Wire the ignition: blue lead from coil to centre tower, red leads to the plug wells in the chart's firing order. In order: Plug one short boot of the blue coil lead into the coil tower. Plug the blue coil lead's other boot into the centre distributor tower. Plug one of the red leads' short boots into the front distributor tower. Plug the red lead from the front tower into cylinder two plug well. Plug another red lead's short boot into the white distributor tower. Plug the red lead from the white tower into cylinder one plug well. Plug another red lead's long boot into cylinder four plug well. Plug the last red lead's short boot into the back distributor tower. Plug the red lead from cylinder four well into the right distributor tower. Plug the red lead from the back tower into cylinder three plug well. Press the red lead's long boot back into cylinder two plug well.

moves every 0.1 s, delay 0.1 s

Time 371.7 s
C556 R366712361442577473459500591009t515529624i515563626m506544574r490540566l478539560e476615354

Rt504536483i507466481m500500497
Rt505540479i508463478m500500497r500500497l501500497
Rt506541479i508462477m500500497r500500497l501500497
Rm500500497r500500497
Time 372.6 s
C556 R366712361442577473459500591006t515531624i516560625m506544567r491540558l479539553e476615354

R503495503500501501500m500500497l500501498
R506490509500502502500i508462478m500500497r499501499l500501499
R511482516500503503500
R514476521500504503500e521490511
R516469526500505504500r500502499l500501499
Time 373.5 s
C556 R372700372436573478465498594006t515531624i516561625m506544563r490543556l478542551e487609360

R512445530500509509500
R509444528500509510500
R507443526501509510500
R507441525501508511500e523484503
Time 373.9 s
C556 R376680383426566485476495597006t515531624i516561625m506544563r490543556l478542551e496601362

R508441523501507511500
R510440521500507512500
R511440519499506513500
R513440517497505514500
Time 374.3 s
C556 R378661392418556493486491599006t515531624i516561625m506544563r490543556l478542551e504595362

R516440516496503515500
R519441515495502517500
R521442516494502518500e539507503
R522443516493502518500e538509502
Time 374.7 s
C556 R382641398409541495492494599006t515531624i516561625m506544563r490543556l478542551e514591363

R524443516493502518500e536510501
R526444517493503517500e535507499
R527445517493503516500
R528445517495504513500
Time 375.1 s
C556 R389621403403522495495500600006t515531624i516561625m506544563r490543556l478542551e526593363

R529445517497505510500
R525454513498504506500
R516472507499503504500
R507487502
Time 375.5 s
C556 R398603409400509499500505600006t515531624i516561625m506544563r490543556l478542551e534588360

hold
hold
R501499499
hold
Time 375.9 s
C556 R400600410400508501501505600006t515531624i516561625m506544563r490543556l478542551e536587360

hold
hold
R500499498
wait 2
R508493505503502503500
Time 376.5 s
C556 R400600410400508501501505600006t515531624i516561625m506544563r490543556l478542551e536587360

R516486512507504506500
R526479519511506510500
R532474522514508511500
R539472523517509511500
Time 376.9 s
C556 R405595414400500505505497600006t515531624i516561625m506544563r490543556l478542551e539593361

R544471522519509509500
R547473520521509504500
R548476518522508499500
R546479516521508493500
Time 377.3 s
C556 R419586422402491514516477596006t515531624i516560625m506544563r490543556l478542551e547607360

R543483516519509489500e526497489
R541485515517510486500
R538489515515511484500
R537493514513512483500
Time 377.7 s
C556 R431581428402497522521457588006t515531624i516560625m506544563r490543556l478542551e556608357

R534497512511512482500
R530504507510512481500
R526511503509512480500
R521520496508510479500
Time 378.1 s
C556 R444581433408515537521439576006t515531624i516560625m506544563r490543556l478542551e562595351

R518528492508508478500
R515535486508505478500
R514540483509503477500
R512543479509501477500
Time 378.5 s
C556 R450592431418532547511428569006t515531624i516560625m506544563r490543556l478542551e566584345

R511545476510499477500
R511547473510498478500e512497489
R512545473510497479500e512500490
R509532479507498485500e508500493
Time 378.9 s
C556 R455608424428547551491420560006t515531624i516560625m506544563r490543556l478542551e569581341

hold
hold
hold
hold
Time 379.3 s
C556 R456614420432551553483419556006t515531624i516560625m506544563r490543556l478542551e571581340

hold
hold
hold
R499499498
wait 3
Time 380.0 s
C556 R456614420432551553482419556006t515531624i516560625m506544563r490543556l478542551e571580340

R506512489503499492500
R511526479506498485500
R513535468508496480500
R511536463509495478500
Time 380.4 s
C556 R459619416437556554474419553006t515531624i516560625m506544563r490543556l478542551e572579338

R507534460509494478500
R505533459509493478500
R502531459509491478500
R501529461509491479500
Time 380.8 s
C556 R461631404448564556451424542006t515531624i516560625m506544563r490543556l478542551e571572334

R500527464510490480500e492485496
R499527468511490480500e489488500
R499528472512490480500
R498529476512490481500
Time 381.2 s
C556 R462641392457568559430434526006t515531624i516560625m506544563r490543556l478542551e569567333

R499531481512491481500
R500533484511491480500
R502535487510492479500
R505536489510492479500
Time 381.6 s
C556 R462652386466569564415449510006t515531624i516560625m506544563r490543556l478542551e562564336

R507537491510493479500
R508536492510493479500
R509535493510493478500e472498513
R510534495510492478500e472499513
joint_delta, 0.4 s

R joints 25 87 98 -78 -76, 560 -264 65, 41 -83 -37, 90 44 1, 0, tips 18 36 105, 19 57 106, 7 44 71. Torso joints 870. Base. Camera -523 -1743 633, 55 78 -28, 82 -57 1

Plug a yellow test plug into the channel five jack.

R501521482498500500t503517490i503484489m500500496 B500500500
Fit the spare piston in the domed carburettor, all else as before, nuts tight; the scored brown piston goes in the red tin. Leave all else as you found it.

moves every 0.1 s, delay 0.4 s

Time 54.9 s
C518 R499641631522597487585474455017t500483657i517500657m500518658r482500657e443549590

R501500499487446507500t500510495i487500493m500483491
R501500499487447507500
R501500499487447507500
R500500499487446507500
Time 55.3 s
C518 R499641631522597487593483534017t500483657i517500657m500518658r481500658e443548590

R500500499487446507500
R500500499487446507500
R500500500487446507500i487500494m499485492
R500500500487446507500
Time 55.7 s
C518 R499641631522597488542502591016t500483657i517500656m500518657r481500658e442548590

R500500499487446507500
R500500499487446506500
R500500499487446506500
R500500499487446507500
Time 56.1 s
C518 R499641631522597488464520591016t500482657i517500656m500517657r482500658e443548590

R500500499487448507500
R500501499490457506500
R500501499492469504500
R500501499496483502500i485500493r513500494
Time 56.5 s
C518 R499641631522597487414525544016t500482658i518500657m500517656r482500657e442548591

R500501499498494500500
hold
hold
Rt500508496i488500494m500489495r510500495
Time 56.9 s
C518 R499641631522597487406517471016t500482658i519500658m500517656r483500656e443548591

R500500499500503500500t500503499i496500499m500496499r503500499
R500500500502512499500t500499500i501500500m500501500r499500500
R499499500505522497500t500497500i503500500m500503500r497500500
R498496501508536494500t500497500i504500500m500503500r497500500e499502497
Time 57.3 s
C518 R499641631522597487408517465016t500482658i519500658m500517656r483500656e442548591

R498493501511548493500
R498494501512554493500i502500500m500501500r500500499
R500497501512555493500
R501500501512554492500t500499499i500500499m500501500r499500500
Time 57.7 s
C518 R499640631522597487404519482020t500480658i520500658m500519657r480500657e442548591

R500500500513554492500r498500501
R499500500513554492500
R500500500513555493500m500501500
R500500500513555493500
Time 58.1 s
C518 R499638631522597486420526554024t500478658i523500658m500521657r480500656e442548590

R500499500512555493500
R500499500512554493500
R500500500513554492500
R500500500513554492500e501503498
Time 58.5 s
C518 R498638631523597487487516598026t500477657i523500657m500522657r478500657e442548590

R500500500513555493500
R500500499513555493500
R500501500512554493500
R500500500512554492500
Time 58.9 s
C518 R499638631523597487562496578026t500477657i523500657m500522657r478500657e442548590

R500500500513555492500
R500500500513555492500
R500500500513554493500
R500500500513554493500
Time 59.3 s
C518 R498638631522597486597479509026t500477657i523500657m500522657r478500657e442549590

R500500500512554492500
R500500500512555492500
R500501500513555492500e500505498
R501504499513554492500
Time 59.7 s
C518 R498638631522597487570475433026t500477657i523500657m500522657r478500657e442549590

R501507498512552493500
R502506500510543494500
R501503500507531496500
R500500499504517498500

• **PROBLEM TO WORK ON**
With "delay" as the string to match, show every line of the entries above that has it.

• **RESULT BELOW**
moves every 0.1 s, delay 0.1 s
moves every 0.1 s, delay 0.4 s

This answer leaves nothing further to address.